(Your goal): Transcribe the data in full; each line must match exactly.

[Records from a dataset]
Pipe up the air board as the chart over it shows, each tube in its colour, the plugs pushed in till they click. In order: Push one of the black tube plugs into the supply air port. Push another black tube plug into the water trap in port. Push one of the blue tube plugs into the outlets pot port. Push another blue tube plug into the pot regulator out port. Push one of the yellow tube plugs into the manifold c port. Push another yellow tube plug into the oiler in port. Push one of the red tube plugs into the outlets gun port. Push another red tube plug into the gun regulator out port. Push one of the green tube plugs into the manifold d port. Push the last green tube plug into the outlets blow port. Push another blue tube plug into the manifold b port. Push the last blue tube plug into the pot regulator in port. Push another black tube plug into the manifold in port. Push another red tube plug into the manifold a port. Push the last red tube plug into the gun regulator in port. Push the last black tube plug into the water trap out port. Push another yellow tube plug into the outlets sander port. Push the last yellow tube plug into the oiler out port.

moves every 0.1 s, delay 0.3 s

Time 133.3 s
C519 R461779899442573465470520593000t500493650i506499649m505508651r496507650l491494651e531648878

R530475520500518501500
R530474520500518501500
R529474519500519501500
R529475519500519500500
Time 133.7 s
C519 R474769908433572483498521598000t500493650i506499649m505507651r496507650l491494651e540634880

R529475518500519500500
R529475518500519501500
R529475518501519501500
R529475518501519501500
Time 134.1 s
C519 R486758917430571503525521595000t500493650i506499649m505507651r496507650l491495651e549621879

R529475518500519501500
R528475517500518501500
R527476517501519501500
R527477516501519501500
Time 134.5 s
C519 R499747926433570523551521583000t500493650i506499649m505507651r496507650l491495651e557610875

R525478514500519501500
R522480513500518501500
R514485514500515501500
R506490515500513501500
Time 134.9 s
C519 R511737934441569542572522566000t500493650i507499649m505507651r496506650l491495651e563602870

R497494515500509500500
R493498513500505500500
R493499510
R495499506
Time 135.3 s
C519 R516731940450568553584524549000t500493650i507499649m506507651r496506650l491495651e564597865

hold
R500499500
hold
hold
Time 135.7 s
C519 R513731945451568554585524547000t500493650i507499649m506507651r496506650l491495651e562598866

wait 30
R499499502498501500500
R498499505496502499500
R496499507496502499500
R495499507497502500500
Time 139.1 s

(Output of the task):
Pipe up the air board as the chart over it shows, each tube in its colour, the plugs pushed in till they click. In order: Push one of the black tube plugs into the supply air port. Push another black tube plug into the water trap in port. Push one of the blue tube plugs into the outlets pot port. Push another blue tube plug into the pot regulator out port. Push one of the yellow tube plugs into the manifold c port. Push another yellow tube plug into the oiler in port. Push one of the red tube plugs into the outlets gun port. Push another red tube plug into the gun regulator out port. Push one of the green tube plugs into the manifold d port. Push the last green tube plug into the outlets blow port. Push another blue tube plug into the manifold b port. Push the last blue tube plug into the pot regulator in port. Push another black tube plug into the manifold in port. Push another red tube plug into the manifold a port. Push the last red tube plug into the gun regulator in port. Push the last black tube plug into the water trap out port. Push another yellow tube plug into the outlets sander port. Push the last yellow tube plug into the oiler out port.

moves every 0.1 s, delay 0.3 s

Time 133.3 s
C519 R461779899442573465470520593000t500493650i506499649m505508651r496507650l491494651e531648878

R530475520500518501500
R530474520500518501500
R529474519500519501500
R529475519500519500500
Time 133.7 s
C519 R474769908433572483498521598000t500493650i506499649m505507651r496507650l491494651e540634880

R529475518500519500500
R529475518500519501500
R529475518501519501500
R529475518501519501500
Time 134.1 s
C519 R486758917430571503525521595000t500493650i506499649m505507651r496507650l491495651e549621879

R529475518500519501500
R528475517500518501500
R527476517501519501500
R527477516501519501500
Time 134.5 s
C519 R499747926433570523551521583000t500493650i506499649m505507651r496507650l491495651e557610875

R525478514500519501500
R522480513500518501500
R514485514500515501500
R506490515500513501500
Time 134.9 s
C519 R511737934441569542572522566000t500493650i507499649m505507651r496506650l491495651e563602870

R497494515500509500500
R493498513500505500500
R493499510
R495499506
Time 135.3 s
C519 R516731940450568553584524549000t500493650i507499649m506507651r496506650l491495651e564597865

hold
R500499500
hold
hold
Time 135.7 s
C519 R513731945451568554585524547000t500493650i507499649m506507651r496506650l491495651e562598866

wait 30
R499499502498501500500
R498499505496502499500
R496499507496502499500
R495499507497502500500
Time 139.1 s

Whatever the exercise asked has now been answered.